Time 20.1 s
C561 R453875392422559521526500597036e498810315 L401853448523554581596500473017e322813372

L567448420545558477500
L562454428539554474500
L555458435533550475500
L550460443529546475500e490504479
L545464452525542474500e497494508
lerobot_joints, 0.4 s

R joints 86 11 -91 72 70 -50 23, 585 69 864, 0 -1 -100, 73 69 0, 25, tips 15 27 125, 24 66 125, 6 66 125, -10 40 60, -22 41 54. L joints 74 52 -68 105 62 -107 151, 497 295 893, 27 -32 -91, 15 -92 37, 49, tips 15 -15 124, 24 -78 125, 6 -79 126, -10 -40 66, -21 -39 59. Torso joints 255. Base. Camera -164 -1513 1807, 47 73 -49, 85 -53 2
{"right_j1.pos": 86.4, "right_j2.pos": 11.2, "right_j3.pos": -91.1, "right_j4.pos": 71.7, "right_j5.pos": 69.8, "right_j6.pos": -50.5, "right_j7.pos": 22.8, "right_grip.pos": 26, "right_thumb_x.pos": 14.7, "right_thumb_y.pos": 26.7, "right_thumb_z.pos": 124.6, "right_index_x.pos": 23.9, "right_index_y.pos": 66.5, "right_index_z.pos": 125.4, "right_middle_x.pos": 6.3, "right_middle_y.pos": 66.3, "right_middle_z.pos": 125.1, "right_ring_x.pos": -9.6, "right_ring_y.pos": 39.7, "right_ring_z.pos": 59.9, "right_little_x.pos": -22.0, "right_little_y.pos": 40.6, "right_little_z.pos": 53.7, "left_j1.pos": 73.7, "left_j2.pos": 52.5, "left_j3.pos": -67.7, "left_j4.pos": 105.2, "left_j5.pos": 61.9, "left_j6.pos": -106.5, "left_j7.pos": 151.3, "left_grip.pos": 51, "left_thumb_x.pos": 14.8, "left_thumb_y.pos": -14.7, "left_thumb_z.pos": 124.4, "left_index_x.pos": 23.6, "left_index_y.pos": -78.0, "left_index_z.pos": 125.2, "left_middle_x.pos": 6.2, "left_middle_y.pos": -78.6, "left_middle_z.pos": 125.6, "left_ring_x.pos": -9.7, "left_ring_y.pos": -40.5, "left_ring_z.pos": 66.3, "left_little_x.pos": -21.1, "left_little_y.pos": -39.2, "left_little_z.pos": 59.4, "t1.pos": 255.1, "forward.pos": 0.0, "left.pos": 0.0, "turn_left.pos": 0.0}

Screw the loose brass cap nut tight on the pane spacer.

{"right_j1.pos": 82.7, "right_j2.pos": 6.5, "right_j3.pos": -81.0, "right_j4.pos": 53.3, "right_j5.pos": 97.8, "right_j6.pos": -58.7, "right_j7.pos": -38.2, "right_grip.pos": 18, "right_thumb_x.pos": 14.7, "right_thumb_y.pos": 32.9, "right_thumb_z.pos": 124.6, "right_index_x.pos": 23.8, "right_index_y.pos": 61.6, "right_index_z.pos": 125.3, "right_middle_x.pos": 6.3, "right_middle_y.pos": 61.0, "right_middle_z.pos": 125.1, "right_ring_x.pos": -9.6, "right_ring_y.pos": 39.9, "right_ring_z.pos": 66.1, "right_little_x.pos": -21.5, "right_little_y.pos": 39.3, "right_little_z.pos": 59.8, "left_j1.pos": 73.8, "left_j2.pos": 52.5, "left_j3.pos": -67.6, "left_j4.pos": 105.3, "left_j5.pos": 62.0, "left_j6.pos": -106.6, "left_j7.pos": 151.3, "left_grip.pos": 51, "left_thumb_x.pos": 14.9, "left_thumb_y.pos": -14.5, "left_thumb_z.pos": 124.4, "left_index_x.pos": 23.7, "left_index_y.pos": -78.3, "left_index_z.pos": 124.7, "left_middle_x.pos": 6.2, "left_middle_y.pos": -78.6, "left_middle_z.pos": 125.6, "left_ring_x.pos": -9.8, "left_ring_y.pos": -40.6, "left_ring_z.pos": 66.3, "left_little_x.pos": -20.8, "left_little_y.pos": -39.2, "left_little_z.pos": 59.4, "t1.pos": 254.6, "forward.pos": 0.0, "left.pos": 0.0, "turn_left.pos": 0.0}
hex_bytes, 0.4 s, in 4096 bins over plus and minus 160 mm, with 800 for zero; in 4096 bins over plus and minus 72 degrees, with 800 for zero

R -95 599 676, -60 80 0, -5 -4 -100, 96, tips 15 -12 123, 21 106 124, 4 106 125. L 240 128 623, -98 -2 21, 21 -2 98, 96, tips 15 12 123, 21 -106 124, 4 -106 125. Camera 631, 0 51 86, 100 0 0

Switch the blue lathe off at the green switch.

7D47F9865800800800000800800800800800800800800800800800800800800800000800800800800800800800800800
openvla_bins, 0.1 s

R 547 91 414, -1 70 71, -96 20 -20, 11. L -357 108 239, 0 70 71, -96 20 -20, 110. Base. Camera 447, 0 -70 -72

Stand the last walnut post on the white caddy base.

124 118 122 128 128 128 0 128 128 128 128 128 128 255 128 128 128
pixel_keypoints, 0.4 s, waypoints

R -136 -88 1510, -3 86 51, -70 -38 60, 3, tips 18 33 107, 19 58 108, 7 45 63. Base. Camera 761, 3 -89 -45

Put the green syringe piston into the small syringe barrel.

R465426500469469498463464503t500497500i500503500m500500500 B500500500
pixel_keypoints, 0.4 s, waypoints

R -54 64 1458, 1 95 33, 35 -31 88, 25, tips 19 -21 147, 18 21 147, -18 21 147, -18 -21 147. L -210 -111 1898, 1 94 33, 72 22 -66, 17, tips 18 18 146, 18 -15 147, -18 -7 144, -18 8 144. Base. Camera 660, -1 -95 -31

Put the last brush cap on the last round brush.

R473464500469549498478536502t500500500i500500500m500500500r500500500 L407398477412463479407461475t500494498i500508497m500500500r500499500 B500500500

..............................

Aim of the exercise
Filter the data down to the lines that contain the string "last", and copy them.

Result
Stand the last walnut post on the white caddy base.
Put the last brush cap on the last round brush.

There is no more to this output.